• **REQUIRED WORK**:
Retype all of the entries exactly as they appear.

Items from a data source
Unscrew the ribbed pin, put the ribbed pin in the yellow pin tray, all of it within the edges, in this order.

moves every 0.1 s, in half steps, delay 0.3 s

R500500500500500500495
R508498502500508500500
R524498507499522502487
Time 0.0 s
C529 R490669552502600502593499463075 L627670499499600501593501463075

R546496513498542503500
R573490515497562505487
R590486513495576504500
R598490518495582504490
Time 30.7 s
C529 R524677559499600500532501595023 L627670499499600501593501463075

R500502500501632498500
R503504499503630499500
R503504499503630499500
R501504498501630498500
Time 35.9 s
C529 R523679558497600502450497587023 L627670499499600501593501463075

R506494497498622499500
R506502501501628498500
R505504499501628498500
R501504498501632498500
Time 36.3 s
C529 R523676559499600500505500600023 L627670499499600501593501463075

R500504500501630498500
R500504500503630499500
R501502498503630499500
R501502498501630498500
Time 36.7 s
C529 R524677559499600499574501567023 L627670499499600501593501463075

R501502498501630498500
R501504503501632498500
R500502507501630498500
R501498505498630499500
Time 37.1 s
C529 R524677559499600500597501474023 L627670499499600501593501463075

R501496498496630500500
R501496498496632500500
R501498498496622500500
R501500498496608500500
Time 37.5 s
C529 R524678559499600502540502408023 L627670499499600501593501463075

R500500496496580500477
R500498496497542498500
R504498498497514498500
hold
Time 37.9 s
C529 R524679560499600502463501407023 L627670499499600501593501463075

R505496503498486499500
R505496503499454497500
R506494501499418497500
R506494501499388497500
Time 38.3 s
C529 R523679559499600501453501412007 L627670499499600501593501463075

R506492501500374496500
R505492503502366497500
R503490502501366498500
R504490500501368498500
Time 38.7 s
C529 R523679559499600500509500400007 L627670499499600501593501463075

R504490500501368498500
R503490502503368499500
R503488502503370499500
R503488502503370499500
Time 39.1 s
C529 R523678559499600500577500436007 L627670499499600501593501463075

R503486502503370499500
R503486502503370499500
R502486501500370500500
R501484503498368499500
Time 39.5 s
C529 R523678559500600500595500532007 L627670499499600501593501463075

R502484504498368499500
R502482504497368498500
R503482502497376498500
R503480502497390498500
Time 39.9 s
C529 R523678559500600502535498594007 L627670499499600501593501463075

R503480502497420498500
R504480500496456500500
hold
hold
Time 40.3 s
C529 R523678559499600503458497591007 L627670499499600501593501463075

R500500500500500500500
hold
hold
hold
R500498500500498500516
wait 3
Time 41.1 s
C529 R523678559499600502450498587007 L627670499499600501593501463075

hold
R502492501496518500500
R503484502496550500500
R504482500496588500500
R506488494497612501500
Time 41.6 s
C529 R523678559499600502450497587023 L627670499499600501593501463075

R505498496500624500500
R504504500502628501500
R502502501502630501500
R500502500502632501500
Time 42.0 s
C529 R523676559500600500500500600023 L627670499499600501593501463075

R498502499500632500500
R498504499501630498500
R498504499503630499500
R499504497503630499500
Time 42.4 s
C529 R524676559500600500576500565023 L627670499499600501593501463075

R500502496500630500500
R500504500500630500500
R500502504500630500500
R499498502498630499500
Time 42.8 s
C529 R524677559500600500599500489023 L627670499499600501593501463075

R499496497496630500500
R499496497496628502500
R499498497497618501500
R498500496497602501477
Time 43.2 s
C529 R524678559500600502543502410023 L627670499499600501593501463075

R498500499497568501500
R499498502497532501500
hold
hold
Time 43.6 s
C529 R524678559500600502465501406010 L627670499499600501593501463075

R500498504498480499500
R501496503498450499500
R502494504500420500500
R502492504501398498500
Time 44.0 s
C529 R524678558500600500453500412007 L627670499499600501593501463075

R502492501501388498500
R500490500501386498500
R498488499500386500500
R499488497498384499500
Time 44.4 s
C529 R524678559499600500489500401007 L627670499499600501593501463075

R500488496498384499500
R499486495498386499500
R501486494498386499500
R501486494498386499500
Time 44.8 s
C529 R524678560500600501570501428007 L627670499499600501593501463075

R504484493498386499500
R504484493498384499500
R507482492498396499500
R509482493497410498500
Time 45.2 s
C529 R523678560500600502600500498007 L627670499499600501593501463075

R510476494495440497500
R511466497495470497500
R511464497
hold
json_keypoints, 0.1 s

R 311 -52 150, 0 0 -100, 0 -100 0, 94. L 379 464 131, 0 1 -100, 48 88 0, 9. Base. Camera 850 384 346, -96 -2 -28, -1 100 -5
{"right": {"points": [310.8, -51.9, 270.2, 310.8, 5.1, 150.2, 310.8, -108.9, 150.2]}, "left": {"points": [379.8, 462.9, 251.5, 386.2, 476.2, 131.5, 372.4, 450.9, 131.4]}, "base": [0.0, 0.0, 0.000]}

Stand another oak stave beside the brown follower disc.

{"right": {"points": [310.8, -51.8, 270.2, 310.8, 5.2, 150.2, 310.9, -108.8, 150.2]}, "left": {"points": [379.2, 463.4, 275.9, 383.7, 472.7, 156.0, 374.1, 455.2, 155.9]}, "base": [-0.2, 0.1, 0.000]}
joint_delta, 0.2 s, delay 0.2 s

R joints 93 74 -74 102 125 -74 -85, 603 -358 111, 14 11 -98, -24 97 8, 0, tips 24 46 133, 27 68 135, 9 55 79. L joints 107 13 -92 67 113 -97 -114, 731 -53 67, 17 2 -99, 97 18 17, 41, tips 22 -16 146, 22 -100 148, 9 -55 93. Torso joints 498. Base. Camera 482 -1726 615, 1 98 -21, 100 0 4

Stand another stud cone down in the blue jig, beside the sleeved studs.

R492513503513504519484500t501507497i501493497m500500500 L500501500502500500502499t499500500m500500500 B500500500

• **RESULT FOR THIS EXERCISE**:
Unscrew the ribbed pin, put the ribbed pin in the yellow pin tray, all of it within the edges, in this order.

moves every 0.1 s, in half steps, delay 0.3 s

R500500500500500500495
R508498502500508500500
R524498507499522502487
Time 0.0 s
C529 R490669552502600502593499463075 L627670499499600501593501463075

R546496513498542503500
R573490515497562505487
R590486513495576504500
R598490518495582504490
Time 30.7 s
C529 R524677559499600500532501595023 L627670499499600501593501463075

R500502500501632498500
R503504499503630499500
R503504499503630499500
R501504498501630498500
Time 35.9 s
C529 R523679558497600502450497587023 L627670499499600501593501463075

R506494497498622499500
R506502501501628498500
R505504499501628498500
R501504498501632498500
Time 36.3 s
C529 R523676559499600500505500600023 L627670499499600501593501463075

R500504500501630498500
R500504500503630499500
R501502498503630499500
R501502498501630498500
Time 36.7 s
C529 R524677559499600499574501567023 L627670499499600501593501463075

R501502498501630498500
R501504503501632498500
R500502507501630498500
R501498505498630499500
Time 37.1 s
C529 R524677559499600500597501474023 L627670499499600501593501463075

R501496498496630500500
R501496498496632500500
R501498498496622500500
R501500498496608500500
Time 37.5 s
C529 R524678559499600502540502408023 L627670499499600501593501463075

R500500496496580500477
R500498496497542498500
R504498498497514498500
hold
Time 37.9 s
C529 R524679560499600502463501407023 L627670499499600501593501463075

R505496503498486499500
R505496503499454497500
R506494501499418497500
R506494501499388497500
Time 38.3 s
C529 R523679559499600501453501412007 L627670499499600501593501463075

R506492501500374496500
R505492503502366497500
R503490502501366498500
R504490500501368498500
Time 38.7 s
C529 R523679559499600500509500400007 L627670499499600501593501463075

R504490500501368498500
R503490502503368499500
R503488502503370499500
R503488502503370499500
Time 39.1 s
C529 R523678559499600500577500436007 L627670499499600501593501463075

R503486502503370499500
R503486502503370499500
R502486501500370500500
R501484503498368499500
Time 39.5 s
C529 R523678559500600500595500532007 L627670499499600501593501463075

R502484504498368499500
R502482504497368498500
R503482502497376498500
R503480502497390498500
Time 39.9 s
C529 R523678559500600502535498594007 L627670499499600501593501463075

R503480502497420498500
R504480500496456500500
hold
hold
Time 40.3 s
C529 R523678559499600503458497591007 L627670499499600501593501463075

R500500500500500500500
hold
hold
hold
R500498500500498500516
wait 3
Time 41.1 s
C529 R523678559499600502450498587007 L627670499499600501593501463075

hold
R502492501496518500500
R503484502496550500500
R504482500496588500500
R506488494497612501500
Time 41.6 s
C529 R523678559499600502450497587023 L627670499499600501593501463075

R505498496500624500500
R504504500502628501500
R502502501502630501500
R500502500502632501500
Time 42.0 s
C529 R523676559500600500500500600023 L627670499499600501593501463075

R498502499500632500500
R498504499501630498500
R498504499503630499500
R499504497503630499500
Time 42.4 s
C529 R524676559500600500576500565023 L627670499499600501593501463075

R500502496500630500500
R500504500500630500500
R500502504500630500500
R499498502498630499500
Time 42.8 s
C529 R524677559500600500599500489023 L627670499499600501593501463075

R499496497496630500500
R499496497496628502500
R499498497497618501500
R498500496497602501477
Time 43.2 s
C529 R524678559500600502543502410023 L627670499499600501593501463075

R498500499497568501500
R499498502497532501500
hold
hold
Time 43.6 s
C529 R524678559500600502465501406010 L627670499499600501593501463075

R500498504498480499500
R501496503498450499500
R502494504500420500500
R502492504501398498500
Time 44.0 s
C529 R524678558500600500453500412007 L627670499499600501593501463075

R502492501501388498500
R500490500501386498500
R498488499500386500500
R499488497498384499500
Time 44.4 s
C529 R524678559499600500489500401007 L627670499499600501593501463075

R500488496498384499500
R499486495498386499500
R501486494498386499500
R501486494498386499500
Time 44.8 s
C529 R524678560500600501570501428007 L627670499499600501593501463075

R504484493498386499500
R504484493498384499500
R507482492498396499500
R509482493497410498500
Time 45.2 s
C529 R523678560500600502600500498007 L627670499499600501593501463075

R510476494495440497500
R511466497495470497500
R511464497
hold
json_keypoints, 0.1 s

R 311 -52 150, 0 0 -100, 0 -100 0, 94. L 379 464 131, 0 1 -100, 48 88 0, 9. Base. Camera 850 384 346, -96 -2 -28, -1 100 -5
{"right": {"points": [310.8, -51.9, 270.2, 310.8, 5.1, 150.2, 310.8, -108.9, 150.2]}, "left": {"points": [379.8, 462.9, 251.5, 386.2, 476.2, 131.5, 372.4, 450.9, 131.4]}, "base": [0.0, 0.0, 0.000]}

Stand another oak stave beside the brown follower disc.

{"right": {"points": [310.8, -51.8, 270.2, 310.8, 5.2, 150.2, 310.9, -108.8, 150.2]}, "left": {"points": [379.2, 463.4, 275.9, 383.7, 472.7, 156.0, 374.1, 455.2, 155.9]}, "base": [-0.2, 0.1, 0.000]}
joint_delta, 0.2 s, delay 0.2 s

R joints 93 74 -74 102 125 -74 -85, 603 -358 111, 14 11 -98, -24 97 8, 0, tips 24 46 133, 27 68 135, 9 55 79. L joints 107 13 -92 67 113 -97 -114, 731 -53 67, 17 2 -99, 97 18 17, 41, tips 22 -16 146, 22 -100 148, 9 -55 93. Torso joints 498. Base. Camera 482 -1726 615, 1 98 -21, 100 0 4

Stand another stud cone down in the blue jig, beside the sleeved studs.

R492513503513504519484500t501507497i501493497m500500500 L500501500502500500502499t499500500m500500500 B500500500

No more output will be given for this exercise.